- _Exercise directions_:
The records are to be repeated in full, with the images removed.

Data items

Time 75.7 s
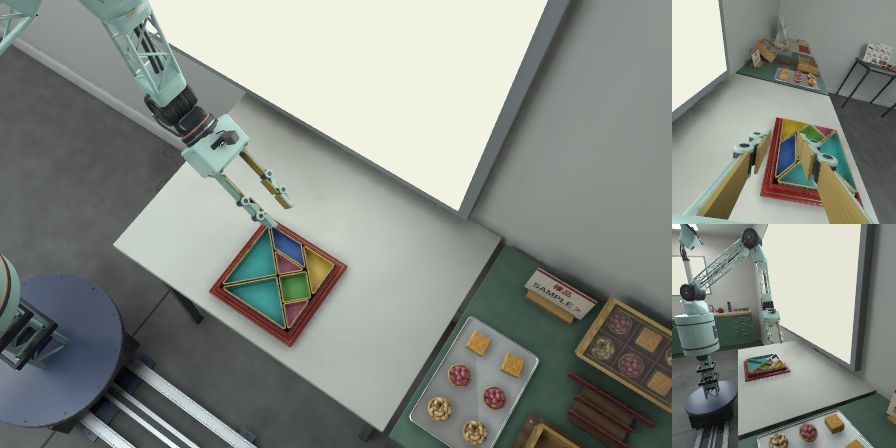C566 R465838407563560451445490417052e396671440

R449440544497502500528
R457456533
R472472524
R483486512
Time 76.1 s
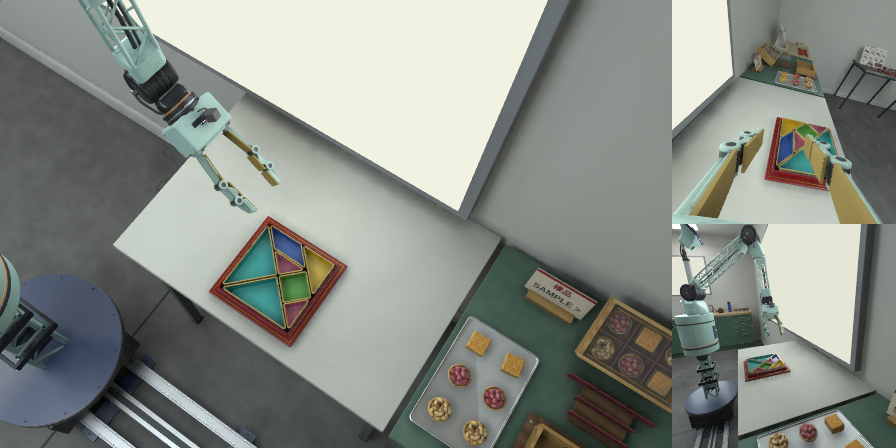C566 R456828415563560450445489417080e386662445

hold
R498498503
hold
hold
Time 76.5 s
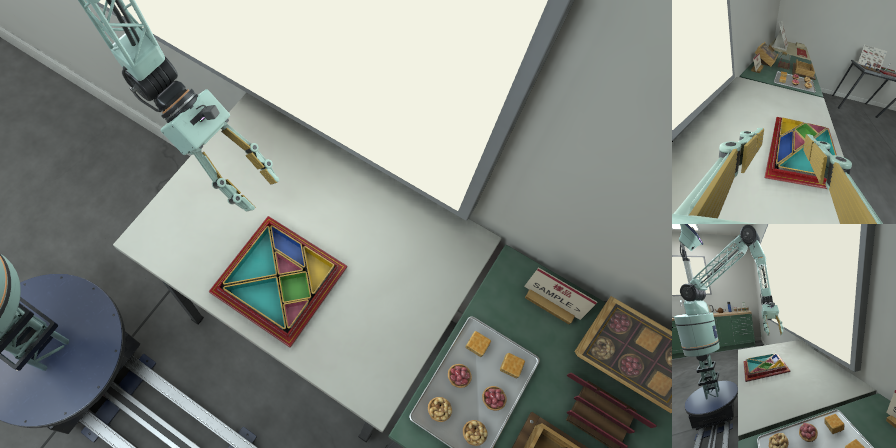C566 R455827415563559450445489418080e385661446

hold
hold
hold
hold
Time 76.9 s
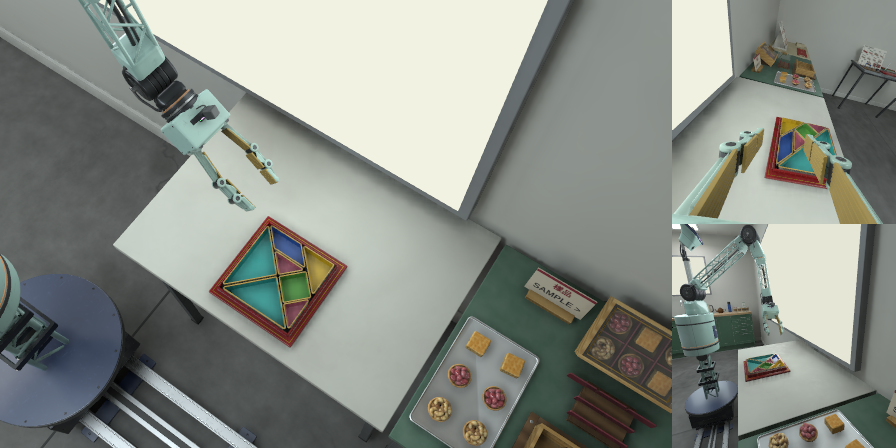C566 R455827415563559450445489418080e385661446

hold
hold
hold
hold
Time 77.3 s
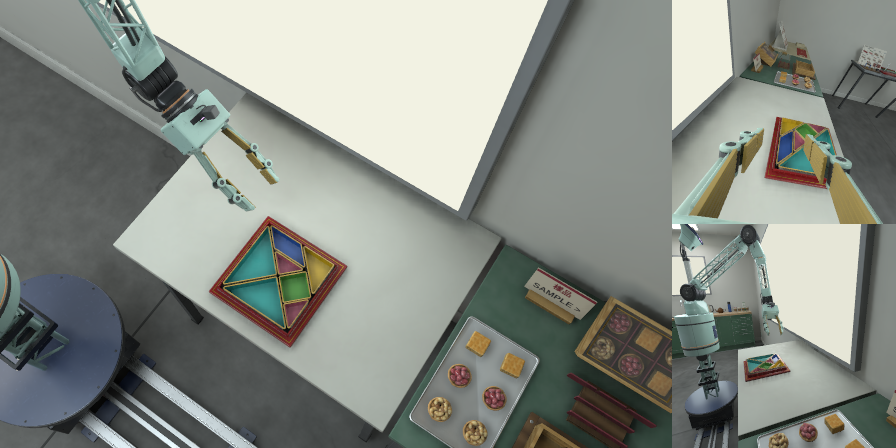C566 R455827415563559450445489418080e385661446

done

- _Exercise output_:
Time 75.7 s
C566 R465838407563560451445490417052e396671440

R449440544497502500528
R457456533
R472472524
R483486512
Time 76.1 s
C566 R456828415563560450445489417080e386662445

hold
R498498503
hold
hold
Time 76.5 s
C566 R455827415563559450445489418080e385661446

hold
hold
hold
hold
Time 76.9 s
C566 R455827415563559450445489418080e385661446

hold
hold
hold
hold
Time 77.3 s
C566 R455827415563559450445489418080e385661446

done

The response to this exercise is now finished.